On the storage side, clusters can now consume storage from a shared Elastic SAN pool rather than provisioning and managing individual disks per workload. This simplifies capacity planning for stateful workloads with variable demands and reduces provisioning overhead at scale.
For teams that need a more accessible entry point to Kubernetes itself, Burns notes that AKS desktop is now generally available. It brings a full AKS experience to a user’s desktop, making it straightforward for developers to run, test and iterate on Kubernetes workloads locally with the same configuration they’ll use in production.
Microsoft, the Open Source Company, Right?
Microsoft has clearly been busy; it wants to extend its development efforts into every trunk road and tributary of the Kubernetes universe, and the company has clearly moved to embrace a solidified open source proposition.

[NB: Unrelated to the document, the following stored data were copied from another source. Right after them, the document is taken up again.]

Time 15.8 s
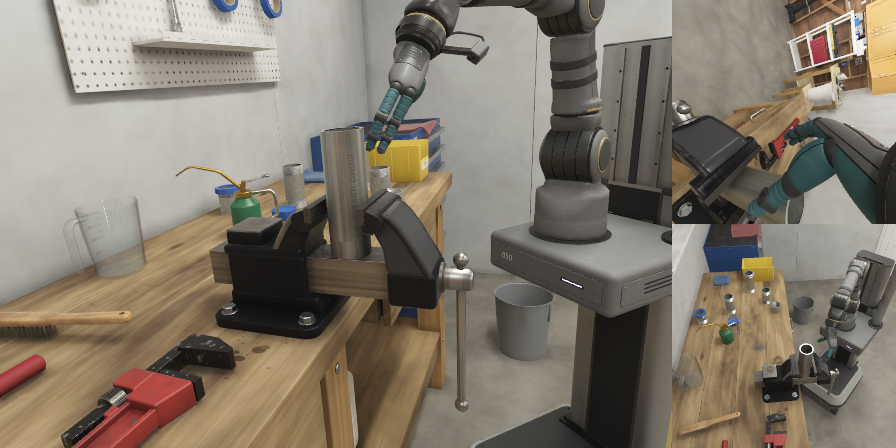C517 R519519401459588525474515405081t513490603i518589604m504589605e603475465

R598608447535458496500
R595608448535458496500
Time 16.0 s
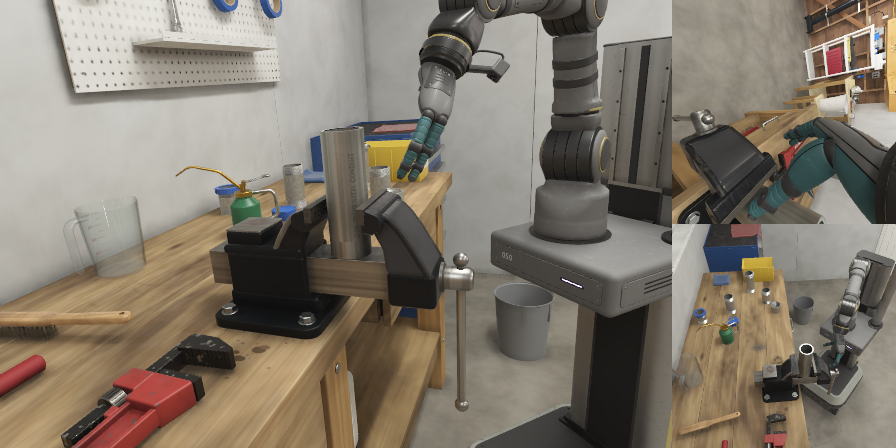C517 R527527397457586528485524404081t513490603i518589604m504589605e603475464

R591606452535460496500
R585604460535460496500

Long gone are the days of “Linux is a cancer,” as we know. Over the last decade or so, under the purview of CEO Nadella, Microsoft initially positioned itself in zones where it could reap revenue from open projects “as long as they worked through the MSFT stack,” and even that initial knee-jerk reaction is now a thing of the past.
As we hear the company talk about the need for shared operational philosophy & interfaces, it almost feels like the Agile manifesto 2.0 all over again, i.e., we need to look at the way we work, before starting the work… and this time, work starts with community.